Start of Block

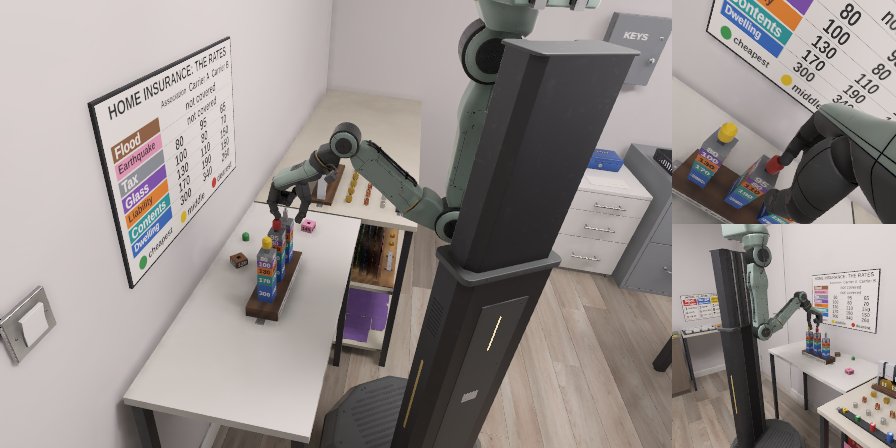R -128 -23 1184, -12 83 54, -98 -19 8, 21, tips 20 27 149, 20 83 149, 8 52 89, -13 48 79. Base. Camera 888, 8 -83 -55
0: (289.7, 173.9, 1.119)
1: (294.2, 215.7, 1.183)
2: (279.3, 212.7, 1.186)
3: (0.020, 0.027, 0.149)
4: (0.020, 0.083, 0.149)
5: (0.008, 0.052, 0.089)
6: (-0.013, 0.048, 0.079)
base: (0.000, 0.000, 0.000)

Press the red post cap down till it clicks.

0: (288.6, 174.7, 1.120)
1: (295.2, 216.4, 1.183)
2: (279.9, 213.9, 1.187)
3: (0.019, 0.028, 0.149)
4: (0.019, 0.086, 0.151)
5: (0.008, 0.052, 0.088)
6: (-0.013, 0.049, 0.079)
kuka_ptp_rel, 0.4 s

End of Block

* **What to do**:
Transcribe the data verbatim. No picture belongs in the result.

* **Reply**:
R -128 -23 1184, -12 83 54, -98 -19 8, 21, tips 20 27 149, 20 83 149, 8 52 89, -13 48 79. Base. Camera 888, 8 -83 -55
0: (289.7, 173.9, 1.119)
1: (294.2, 215.7, 1.183)
2: (279.3, 212.7, 1.186)
3: (0.020, 0.027, 0.149)
4: (0.020, 0.083, 0.149)
5: (0.008, 0.052, 0.089)
6: (-0.013, 0.048, 0.079)
base: (0.000, 0.000, 0.000)

Press the red post cap down till it clicks.

0: (288.6, 174.7, 1.120)
1: (295.2, 216.4, 1.183)
2: (279.9, 213.9, 1.187)
3: (0.019, 0.028, 0.149)
4: (0.019, 0.086, 0.151)
5: (0.008, 0.052, 0.088)
6: (-0.013, 0.049, 0.079)
kuka_ptp_rel, 0.4 s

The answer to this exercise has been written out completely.